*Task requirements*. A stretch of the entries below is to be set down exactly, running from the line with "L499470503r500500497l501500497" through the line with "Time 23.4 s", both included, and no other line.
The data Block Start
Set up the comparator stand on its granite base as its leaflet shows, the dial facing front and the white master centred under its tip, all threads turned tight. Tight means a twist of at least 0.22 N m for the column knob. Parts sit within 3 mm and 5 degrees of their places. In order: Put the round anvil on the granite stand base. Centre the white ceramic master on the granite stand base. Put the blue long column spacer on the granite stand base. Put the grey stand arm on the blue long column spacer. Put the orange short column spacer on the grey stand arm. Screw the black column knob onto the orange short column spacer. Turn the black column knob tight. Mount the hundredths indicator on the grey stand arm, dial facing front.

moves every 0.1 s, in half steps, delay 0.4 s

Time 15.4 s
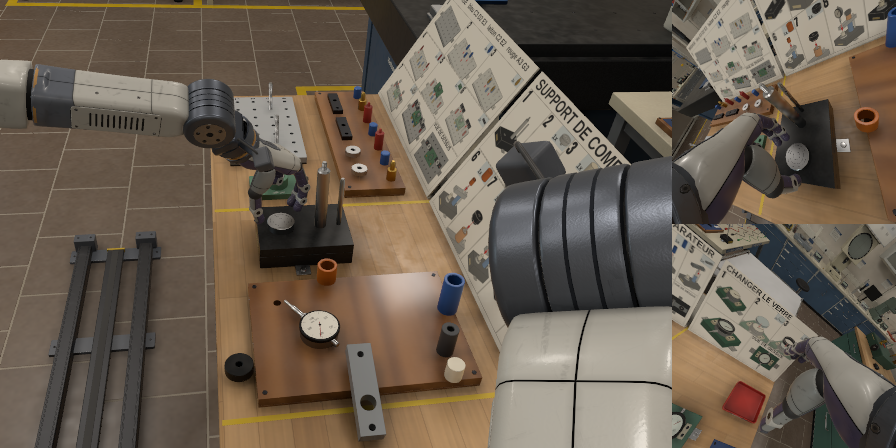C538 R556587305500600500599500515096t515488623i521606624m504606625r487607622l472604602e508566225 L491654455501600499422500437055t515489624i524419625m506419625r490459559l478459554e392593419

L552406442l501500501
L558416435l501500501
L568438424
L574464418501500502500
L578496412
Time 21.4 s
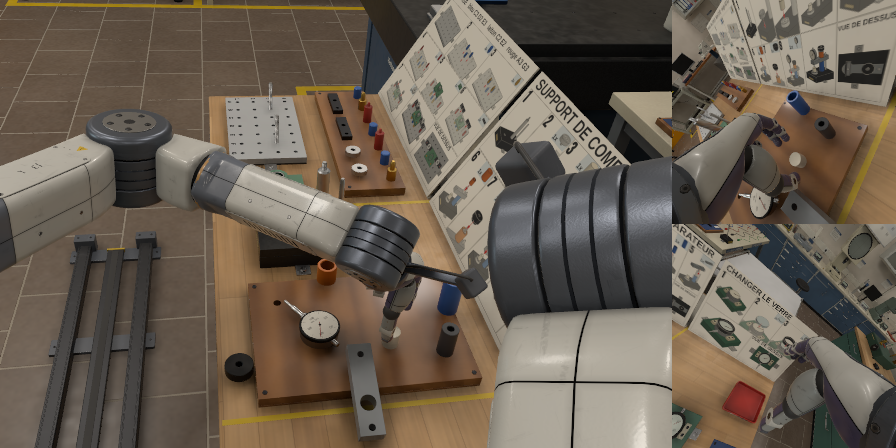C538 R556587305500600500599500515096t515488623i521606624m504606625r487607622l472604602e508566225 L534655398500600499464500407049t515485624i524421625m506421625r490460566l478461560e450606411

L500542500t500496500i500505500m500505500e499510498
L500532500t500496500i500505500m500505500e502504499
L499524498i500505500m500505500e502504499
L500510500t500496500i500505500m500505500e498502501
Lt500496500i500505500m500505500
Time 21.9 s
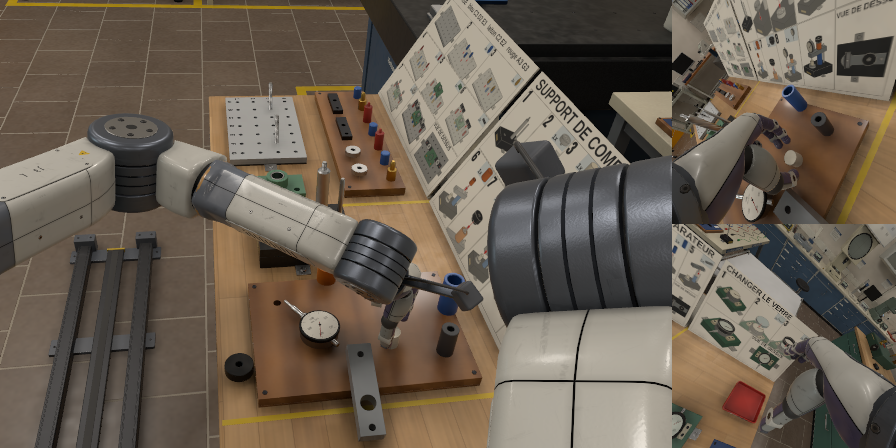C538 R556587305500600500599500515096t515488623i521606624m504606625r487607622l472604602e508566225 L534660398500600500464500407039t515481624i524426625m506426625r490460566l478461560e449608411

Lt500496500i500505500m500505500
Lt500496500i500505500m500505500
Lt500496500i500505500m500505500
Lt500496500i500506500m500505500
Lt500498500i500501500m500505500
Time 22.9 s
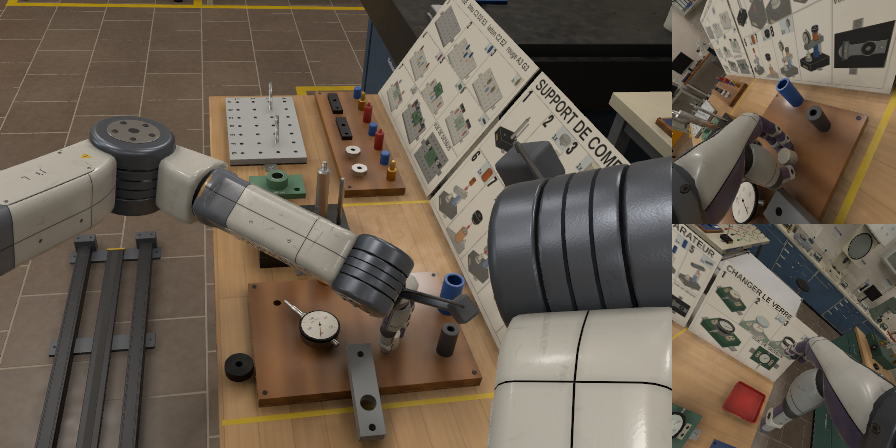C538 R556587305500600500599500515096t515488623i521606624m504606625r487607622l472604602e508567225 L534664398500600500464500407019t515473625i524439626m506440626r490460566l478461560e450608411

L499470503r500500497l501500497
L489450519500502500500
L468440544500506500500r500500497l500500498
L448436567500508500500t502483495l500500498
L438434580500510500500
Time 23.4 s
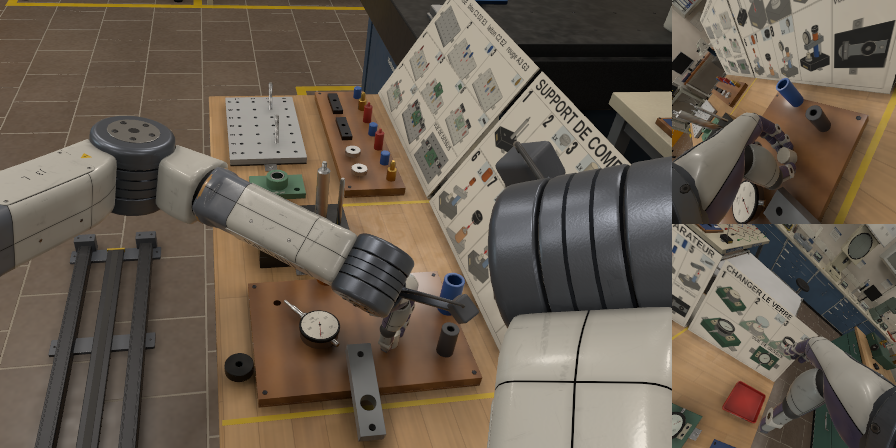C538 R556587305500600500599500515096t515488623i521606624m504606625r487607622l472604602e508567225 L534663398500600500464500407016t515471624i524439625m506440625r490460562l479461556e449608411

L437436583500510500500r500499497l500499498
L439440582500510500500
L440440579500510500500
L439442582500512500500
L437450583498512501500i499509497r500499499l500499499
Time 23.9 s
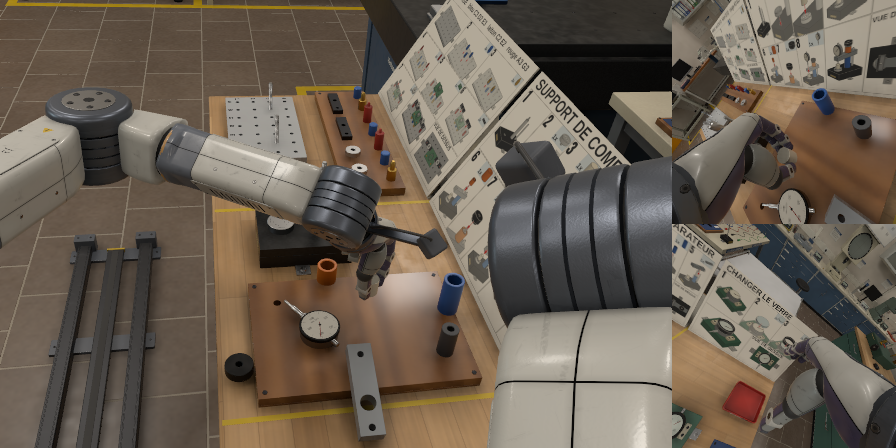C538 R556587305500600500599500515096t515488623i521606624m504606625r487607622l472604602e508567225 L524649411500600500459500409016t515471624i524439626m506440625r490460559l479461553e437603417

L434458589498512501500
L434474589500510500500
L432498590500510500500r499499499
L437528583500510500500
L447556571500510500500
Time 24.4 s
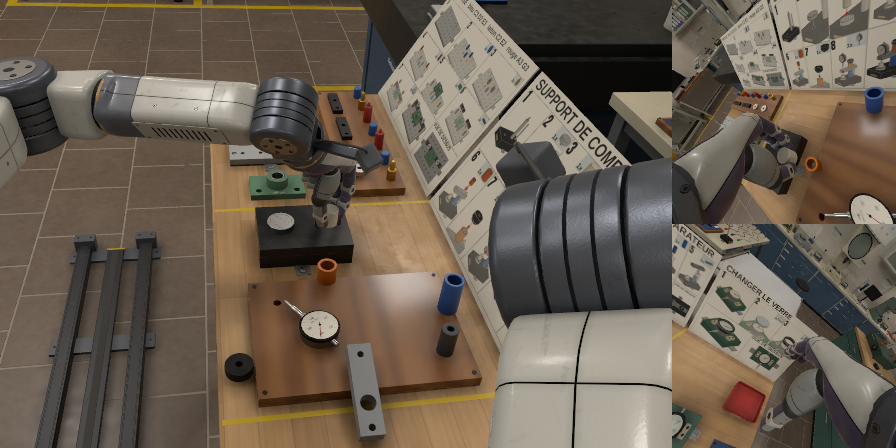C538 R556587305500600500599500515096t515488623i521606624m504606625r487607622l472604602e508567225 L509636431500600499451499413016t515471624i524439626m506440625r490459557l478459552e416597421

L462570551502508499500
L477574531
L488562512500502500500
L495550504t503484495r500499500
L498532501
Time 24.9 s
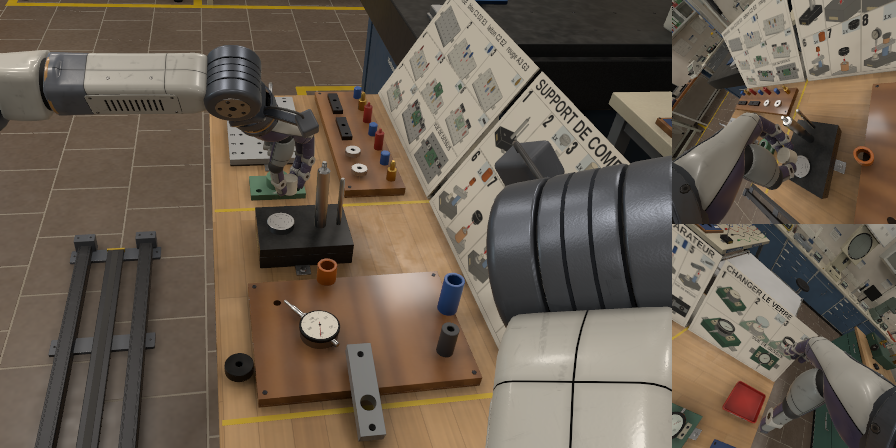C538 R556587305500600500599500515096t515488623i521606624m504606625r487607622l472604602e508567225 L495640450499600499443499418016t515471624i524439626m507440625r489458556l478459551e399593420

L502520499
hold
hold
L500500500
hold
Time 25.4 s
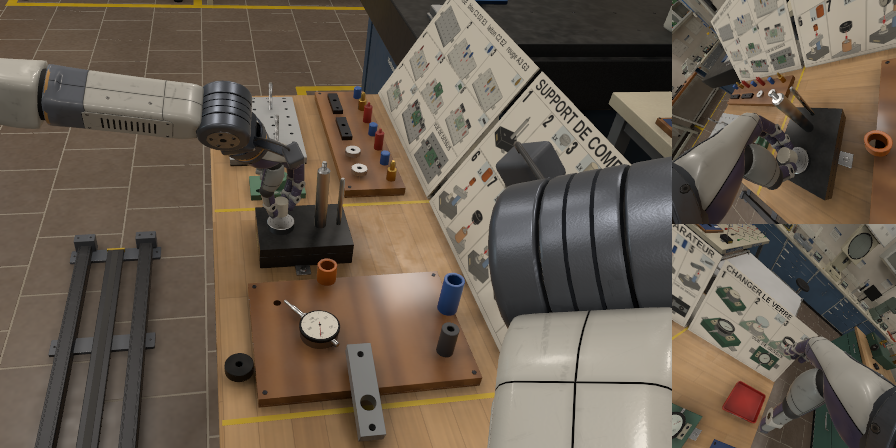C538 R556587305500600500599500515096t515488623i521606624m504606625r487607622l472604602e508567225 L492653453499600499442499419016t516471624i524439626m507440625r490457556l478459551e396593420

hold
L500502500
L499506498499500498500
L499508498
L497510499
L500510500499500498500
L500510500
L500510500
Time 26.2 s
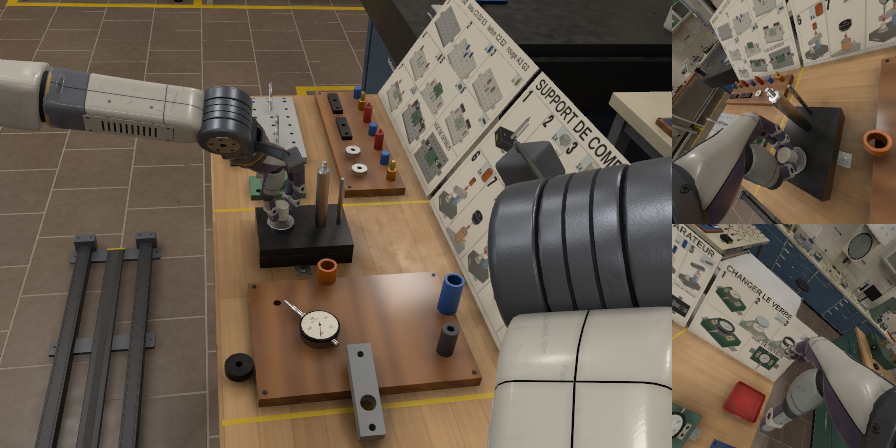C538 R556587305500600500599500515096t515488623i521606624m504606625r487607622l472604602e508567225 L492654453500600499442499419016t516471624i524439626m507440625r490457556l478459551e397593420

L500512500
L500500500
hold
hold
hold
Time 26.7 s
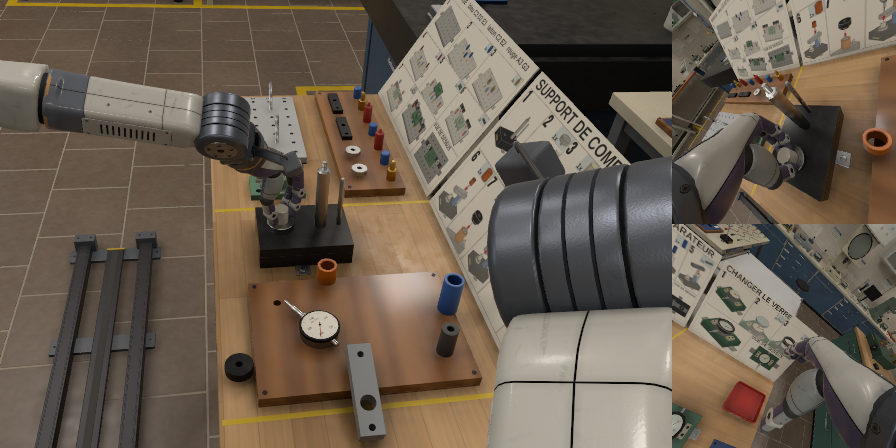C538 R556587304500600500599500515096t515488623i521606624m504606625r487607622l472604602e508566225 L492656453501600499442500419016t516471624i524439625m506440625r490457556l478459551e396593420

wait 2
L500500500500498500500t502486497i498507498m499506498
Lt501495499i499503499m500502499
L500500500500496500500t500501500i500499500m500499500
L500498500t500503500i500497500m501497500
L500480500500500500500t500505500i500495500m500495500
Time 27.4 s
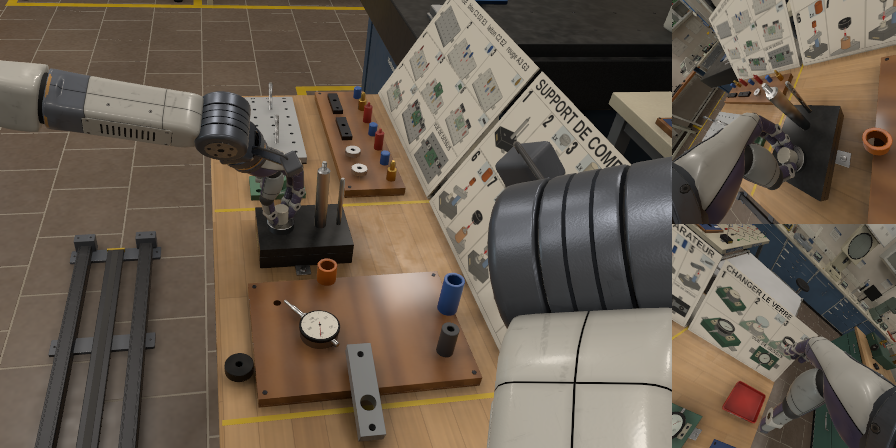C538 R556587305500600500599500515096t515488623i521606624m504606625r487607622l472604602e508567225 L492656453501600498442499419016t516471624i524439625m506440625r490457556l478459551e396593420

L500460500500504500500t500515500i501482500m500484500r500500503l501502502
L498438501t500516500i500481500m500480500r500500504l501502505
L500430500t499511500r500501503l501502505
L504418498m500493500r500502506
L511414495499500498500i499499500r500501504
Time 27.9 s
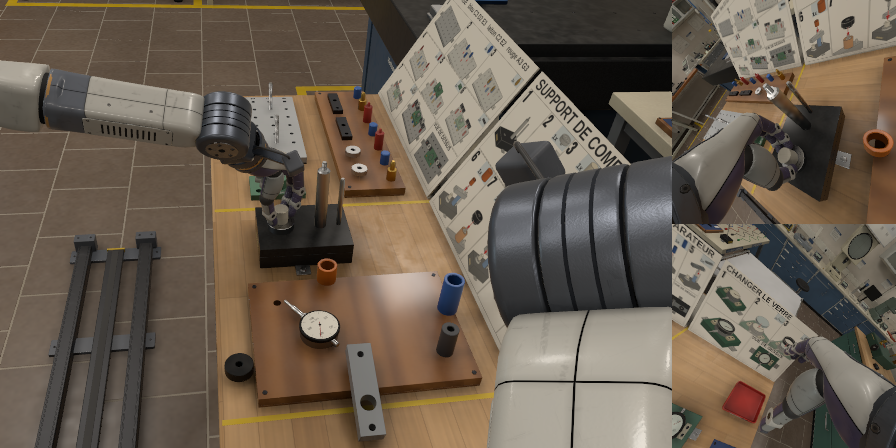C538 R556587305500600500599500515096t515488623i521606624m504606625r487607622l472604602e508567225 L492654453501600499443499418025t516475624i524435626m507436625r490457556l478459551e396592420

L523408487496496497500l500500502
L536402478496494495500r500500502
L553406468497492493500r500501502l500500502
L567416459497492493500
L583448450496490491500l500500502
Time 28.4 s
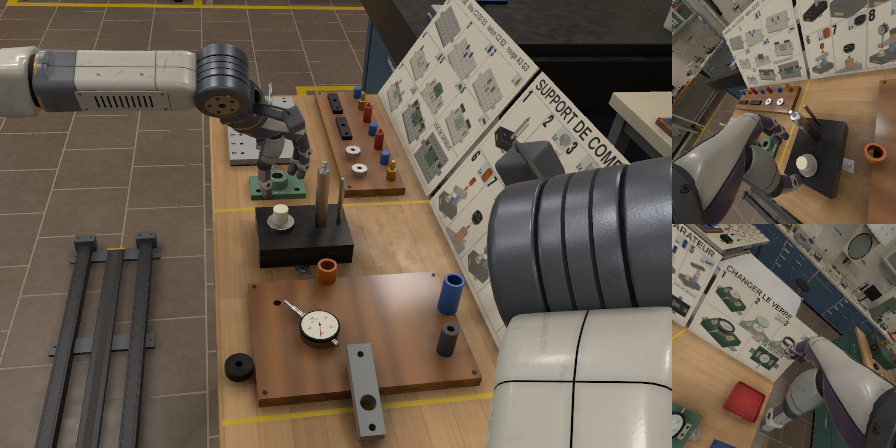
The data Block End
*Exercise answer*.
L499470503r500500497l501500497
L489450519500502500500
L468440544500506500500r500500497l500500498
L448436567500508500500t502483495l500500498
L438434580500510500500
Time 23.4 s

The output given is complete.